Loka india Sabha
- Date: January 12, 2018
- Duration: 2 days
- Location: Trivandrum, India;
- Organised by: Kerala government
- Website: www.lokakeralasabha.com

= Loka Kerala Sabha =

World Kerala Assembly

Loka Kerala Sabha (World Kerala Assembly) is an event hosted by the state government of Kerala to bring Malayali diaspora living around the globe under one platform. It was hosted under the department of Non-Resident Keralites. It aims at utilizing the expertise of NRKs for developing Kerala state. Loka Kerala Sabha is proposed to happen once in two years

The event held under the aegis of Department of Non-Resident Keralites Affairs and has budgetary support from Government of Kerala and is attended by elected representatives and selected Non Resident Keralites.

==Editions==

=== First edition - 2018 ===
The first Loka Kerala Sabha happened from 12 to 13 January 2018. The delegates were invited by a committee constituted by the government that nominated representatives living outside Kerala. 351 members attended the first Loka Kerala Sabha, out of which 100 were living abroad, 42 were from other states of India, 30 experts from various fields and 6 members representing non-resident Keralite returnees and peoples' representatives. The event was inaugurated by the Chief Minister of Kerala, Pinarayi Vijayan.

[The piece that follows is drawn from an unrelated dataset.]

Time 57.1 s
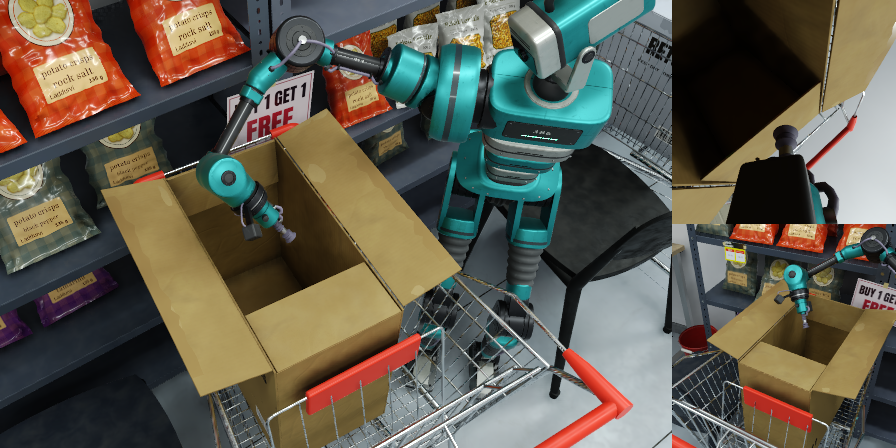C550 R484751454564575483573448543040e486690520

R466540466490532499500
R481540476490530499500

=== Second edition - 2020 ===
The second edition happened from 1 to 2 January 2020 in Thiruvananthapuram.

=== Third edition - 2022 ===
The third edition was inaugurated in Thiruvananthapuram in June 2022. It was attended by 351 members (including 169 MLA's and MP's) from 65 countries and 21 states. The third edition has 8 key focus areas.

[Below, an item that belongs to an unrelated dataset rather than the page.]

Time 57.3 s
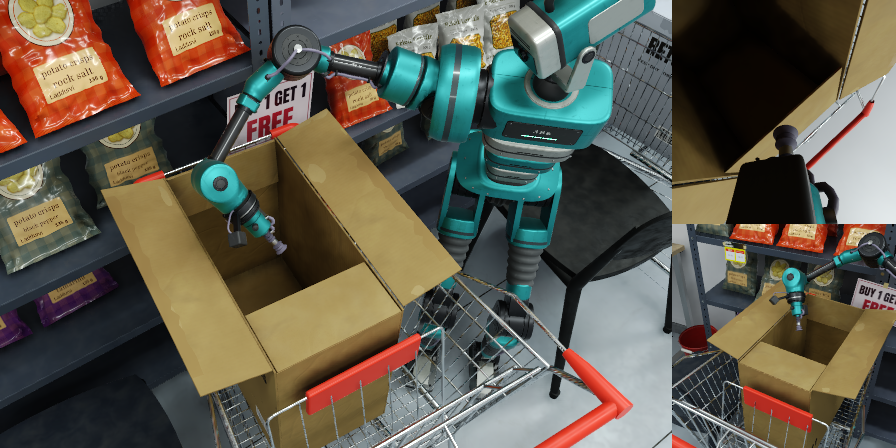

A regional conference following this meet was held at London in October 2022 and New York City in June 2023.

== Controversies ==
There were controversies surrounding attendance of Anitha Pullayil, an NRI who was allegedly involved in fake antiquities trade in the meets. The opposition which was largely supportive of all editions of meet had raised questions about excess spending by state for the meet, lack of transparency and collection of money by Sabha members abroad for regional conferences held in London and Newyork.